When using policy gradients, small changes in the parameter space can sometimes have very large differences in performance. This makes it dangerous to use large step sizes as a single bad step can collapse policy performance.
The trust region policy optimization algorithm aims to update policies by taking the largest step possible while satisfying a constraint on how close the new and old policies are.
$$ \underset{\theta}{maximize} \ \mathcal{L}(\theta, \theta_{old}) \ subject \ to \ D_{KL}(\theta \ || \ \theta_{old}) \leq \delta $$
The surrogate advantage function $\mathcal{L}$ measures how a policy $\pi$ performs relative to an old policy $\pi_{old}$.
$$ \mathcal{L}(\theta, \theta_{old}) = \mathbb{E}\left[ \frac{\pi_{\theta}(a|s)}{\pi_{\theta_{old}}(a|s)} A_{\theta_{old}}(s,a) \right] $$
Updates are constrained by the KL divergence, which measures how different a probability distribution $P$ is from another distribution $Q$.

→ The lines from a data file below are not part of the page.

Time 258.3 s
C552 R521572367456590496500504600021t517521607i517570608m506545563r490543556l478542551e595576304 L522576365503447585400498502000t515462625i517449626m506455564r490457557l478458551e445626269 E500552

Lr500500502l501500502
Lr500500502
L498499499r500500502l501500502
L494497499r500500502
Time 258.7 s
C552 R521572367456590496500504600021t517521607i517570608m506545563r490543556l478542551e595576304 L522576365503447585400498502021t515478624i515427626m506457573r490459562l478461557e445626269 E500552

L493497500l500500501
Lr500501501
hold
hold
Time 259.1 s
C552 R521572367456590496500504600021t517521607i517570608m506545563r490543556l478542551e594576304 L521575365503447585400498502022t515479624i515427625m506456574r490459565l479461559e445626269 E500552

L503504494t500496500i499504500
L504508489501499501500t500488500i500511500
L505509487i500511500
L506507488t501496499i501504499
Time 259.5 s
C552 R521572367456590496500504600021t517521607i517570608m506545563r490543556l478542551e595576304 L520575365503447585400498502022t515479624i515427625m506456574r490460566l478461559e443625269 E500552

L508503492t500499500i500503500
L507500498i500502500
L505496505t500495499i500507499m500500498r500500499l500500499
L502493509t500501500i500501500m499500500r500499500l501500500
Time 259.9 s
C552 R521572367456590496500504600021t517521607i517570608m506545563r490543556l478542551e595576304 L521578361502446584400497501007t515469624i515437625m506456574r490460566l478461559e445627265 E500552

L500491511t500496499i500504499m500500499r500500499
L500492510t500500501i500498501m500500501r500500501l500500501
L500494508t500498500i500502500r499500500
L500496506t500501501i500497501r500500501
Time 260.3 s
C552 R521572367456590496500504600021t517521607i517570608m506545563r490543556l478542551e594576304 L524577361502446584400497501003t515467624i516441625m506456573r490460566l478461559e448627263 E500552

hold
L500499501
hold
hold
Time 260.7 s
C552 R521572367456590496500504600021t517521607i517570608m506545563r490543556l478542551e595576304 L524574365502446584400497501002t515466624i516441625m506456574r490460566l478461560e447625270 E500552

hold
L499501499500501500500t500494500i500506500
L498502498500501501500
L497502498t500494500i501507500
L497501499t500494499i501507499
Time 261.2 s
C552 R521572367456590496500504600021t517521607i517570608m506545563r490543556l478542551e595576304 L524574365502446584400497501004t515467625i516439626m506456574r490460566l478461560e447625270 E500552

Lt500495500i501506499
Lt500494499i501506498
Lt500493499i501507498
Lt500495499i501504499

$$ D_{KL}(P \ || \ Q) = \sum_{x \in X} P(x) \ log\left( \frac{P(x)}{Q(x)} \right) $$
In this case, we measure the KL divergence between the new and old policy.
$$ D_{KL}(\theta \ || \ \theta_{old}) = [D_{KL}(\pi_{\theta_{old}}(\cdot | s) \ || \ \pi_{\theta}(\cdot | s))] $$
The bound for the KL divergence constraint is an arbitrary constant $\delta$.